Çağrı
Merkezlerinin Ortaya Çıkışı ve Gelişimi
Küreselleşme ile artan rekabet şartları ve teknolojide
yaşanan sürekli gelişmeler çalışma yaşamında da değişikliklere yol açmış; yeni
çalışma şekilleri ve çalışan profilleri ortaya çıkmıştır. Bu rekabetçi ortamda
firmalar mevcut müşterilerini ellerinde tutmak ve yeni müşteriler kazanmak
adına bu değişikliklere ayak uydurmak zorunda kalmışlardır.
Yeni çalışma biçimleri ve çalışan modellerinin her geçen gün
tüm dünyada yaygınlaşmasıyla alışala gelen iş ve işyeri kavramları değişmiş,
çalışma saatleri esnekleşmiş, yeni sektörler ve yeni meslekler ortaya
çıkmıştır. Çağrı Merkezleri (Call Center) de bu yeni çalışma şekillerinden
biridir.
“Telefonun” ilk
olarak formel bir istek ve şikayet iletme aracı olarak kullanılması 1960’ların
sonlarında AT&T tarafından ilk çağrı merkezlerinin kurulmasıyla olmuştur ve
aradan geçen görece az zaman içinde çağrı merkezleri multi-milyar değerinde bir
sektör haline gelmiştir.
İlk çağrı merkezi
uygulamalarında amaç müşterilere şikayetlerini iletebilecek ve genel
sorunlarını çözebilecek merkezileştirilmiş iletişim noktaları sunmaktı. Bir
“satış sonrası” hizmeti olarak değerlendirildikleri için çağrı merkezlerinin
pazarlama faliyetlerinde çok önemli bir yeri yoktu, hatta bazı yöneticiler
tarafından gereksiz ve masraflı bir maliyet olarak kabul ediliyorlardı.
Son 40 yıla bakıldığında Avrupa’da pazarların rekabet ve
işbirliğine daha açık olarak yeniden düzenlenmesiyle müşterinin gücü önemli
ölçüde artmış, finans ve perakende sektörleri gibi bazı sektörlerde tam
anlamıyla kral olmuştur.
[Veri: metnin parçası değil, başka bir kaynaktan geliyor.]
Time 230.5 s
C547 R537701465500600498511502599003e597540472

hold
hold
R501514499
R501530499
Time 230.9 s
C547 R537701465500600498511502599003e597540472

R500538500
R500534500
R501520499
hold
Bu süre zarfında teknoloji geliştikçe ve iş
uygulamaları yerine oturdukça müşteri çağrı merkezlerinin değeri de hızla
artmıştır.
Kamu sektörü de bu değişme ve gelişmelerden etkilenmiştir.
Geçtiğimiz yıllarda Avrupa'daki devletler uygun iş gücüne ve ekipmana sahip
departmanlarını ve dairelerini birleştirme yönünde önemli çabalar
göstermişlerdir. Bu “birleşik düşünce” biçimi aynı zamanda vatandaşları da
etkilemiş ve bunun sonucunda çağrı merkezleri yerel ve merkezi yönetimleri iş
yapılması kolay kurumlar haline getirmişdir.
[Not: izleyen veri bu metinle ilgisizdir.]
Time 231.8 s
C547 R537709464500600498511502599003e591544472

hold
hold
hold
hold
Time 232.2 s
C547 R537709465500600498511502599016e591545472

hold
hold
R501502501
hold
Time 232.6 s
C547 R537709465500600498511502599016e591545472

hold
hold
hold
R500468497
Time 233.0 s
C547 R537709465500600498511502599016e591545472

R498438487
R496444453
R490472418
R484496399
Bu makro ekonomik ve politik değişimlere paralel olarak,
haberleşme teknolojilerindeki ilerlemeler ve İnternet'in gelişimi bu eğilimi
desteklemiş ve birçok şekilde pek çok esneklik kazanılmasını sağlamıştır.Örneğin; çağrı merkezlerinin sanal olması sayesinde coğrafi özelliklerin
önemini yitirmesi gibi.
Klasik çağrı merkezleri, müşterileri tanımak, onların
ihtiyaçlarını ve beklentilerini karşılamak için, genelde hafta içi mesai
saatlerinde telefonla hizmet veren bir yapıda kurulmuşlardı. Günümüze kadar
geçen süreç içerisinde meydana gelen değişimler ve gelişmeler neticesinde
“Çağrı Merkezi” adı her ne kadar genel kabul görmüş hali ile kalsa da, kavram
olarak farklılaşmakta ve daha çok “Etkileşim Merkezi” ne dönüşmektedir.
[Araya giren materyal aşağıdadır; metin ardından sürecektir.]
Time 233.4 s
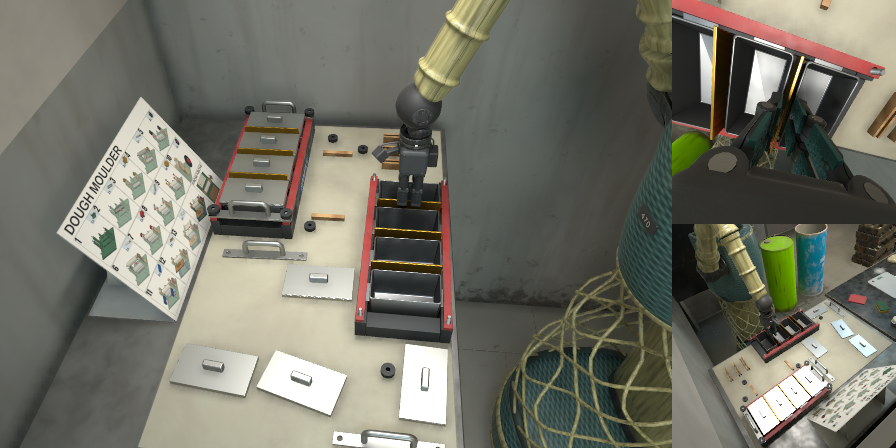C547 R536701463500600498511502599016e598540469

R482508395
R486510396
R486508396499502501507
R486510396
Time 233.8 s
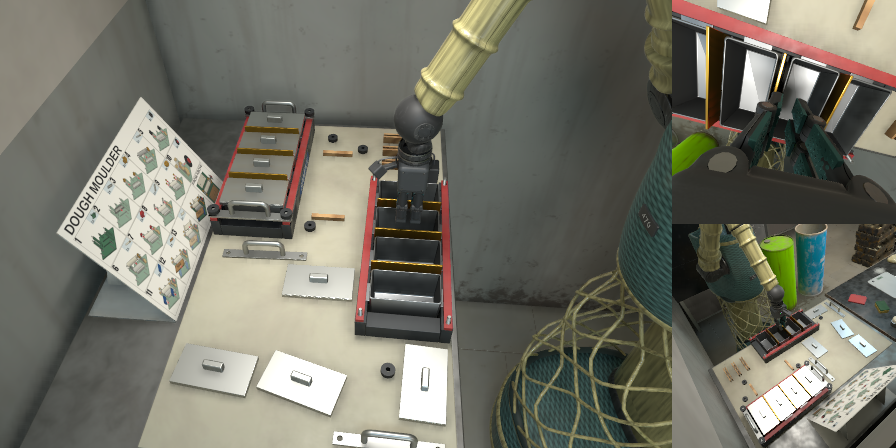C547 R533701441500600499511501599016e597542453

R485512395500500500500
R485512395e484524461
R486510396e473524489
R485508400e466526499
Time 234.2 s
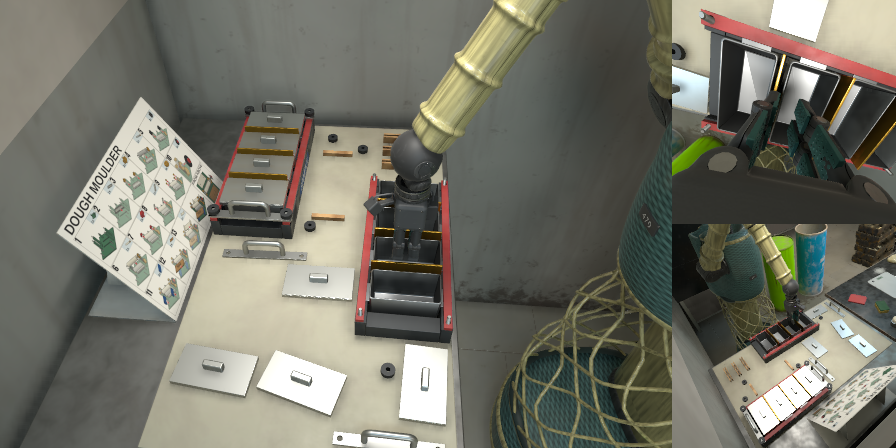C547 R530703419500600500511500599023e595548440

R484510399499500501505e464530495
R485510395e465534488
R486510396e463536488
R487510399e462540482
Müşterilerine önem veren ve onların taleplerini dikkate alan
işletmeler, öncelikle müşteri şikayetlerini çözmek ve isteklerine cevap
verebilmek adına olumlu bir çaba içerisine girmiş, bu konuda personel ayırmış
ve bölüm oluşturmuşlardır. Akabinde ise telefonla daha fazla müşteriye
ulaşabilmek ve hizmet sunabilmek için çağrı merkezleri kurmuşlardır. Özellikle
finans sektöründe ve daha sonra imalat sektöründe yoğun bir şekilde faaliyet
gösteren çağrı merkezlerine ülkemizde kamu sektöründe, hükümet ve tekel
niteliğindeki kuruluşlarda nadiren rastlanmaktadır.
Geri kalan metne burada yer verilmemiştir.